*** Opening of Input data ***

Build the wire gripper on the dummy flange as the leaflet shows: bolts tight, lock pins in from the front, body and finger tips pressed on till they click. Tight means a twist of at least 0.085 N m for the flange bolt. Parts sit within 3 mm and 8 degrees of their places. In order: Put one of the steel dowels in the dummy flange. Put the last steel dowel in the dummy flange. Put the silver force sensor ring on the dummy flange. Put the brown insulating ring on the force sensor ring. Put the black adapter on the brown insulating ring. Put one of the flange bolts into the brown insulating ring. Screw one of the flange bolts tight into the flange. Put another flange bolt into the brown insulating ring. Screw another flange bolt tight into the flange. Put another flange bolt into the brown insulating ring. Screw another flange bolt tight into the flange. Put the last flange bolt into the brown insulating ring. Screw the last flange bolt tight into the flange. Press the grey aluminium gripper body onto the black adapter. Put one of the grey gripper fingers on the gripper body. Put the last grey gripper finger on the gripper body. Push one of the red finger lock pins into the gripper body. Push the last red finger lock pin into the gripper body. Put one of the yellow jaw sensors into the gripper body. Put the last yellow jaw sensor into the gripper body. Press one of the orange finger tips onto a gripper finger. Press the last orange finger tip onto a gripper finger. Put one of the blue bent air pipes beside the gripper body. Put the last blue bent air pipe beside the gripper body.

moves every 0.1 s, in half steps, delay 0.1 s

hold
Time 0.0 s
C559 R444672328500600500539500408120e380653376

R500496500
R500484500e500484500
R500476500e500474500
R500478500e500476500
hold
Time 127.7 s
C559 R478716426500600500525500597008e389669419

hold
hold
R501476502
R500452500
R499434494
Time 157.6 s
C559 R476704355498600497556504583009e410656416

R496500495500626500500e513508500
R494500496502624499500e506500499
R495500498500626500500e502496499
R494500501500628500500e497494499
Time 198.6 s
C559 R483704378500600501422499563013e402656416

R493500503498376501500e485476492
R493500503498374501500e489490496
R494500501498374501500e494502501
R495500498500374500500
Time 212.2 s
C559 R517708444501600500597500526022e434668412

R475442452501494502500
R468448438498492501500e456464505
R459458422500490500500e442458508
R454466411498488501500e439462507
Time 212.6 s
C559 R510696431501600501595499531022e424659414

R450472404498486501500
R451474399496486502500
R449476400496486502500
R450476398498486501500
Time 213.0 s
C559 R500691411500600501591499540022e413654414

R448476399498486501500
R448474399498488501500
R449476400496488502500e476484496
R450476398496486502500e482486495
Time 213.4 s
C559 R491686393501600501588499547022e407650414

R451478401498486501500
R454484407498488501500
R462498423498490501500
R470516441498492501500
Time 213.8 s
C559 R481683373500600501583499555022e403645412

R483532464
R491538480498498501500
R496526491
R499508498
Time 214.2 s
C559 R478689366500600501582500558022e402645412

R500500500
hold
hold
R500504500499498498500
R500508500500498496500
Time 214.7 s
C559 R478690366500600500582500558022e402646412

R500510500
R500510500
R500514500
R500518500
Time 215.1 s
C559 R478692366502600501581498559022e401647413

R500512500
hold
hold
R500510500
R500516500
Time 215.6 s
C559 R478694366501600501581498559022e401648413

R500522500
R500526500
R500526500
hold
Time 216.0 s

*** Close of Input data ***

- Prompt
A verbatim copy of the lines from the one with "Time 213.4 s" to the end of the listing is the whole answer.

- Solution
Time 213.4 s
C559 R491686393501600501588499547022e407650414

R451478401498486501500
R454484407498488501500
R462498423498490501500
R470516441498492501500
Time 213.8 s
C559 R481683373500600501583499555022e403645412

R483532464
R491538480498498501500
R496526491
R499508498
Time 214.2 s
C559 R478689366500600501582500558022e402645412

R500500500
hold
hold
R500504500499498498500
R500508500500498496500
Time 214.7 s
C559 R478690366500600500582500558022e402646412

R500510500
R500510500
R500514500
R500518500
Time 215.1 s
C559 R478692366502600501581498559022e401647413

R500512500
hold
hold
R500510500
R500516500
Time 215.6 s
C559 R478694366501600501581498559022e401648413

R500522500
R500526500
R500526500
hold
Time 216.0 s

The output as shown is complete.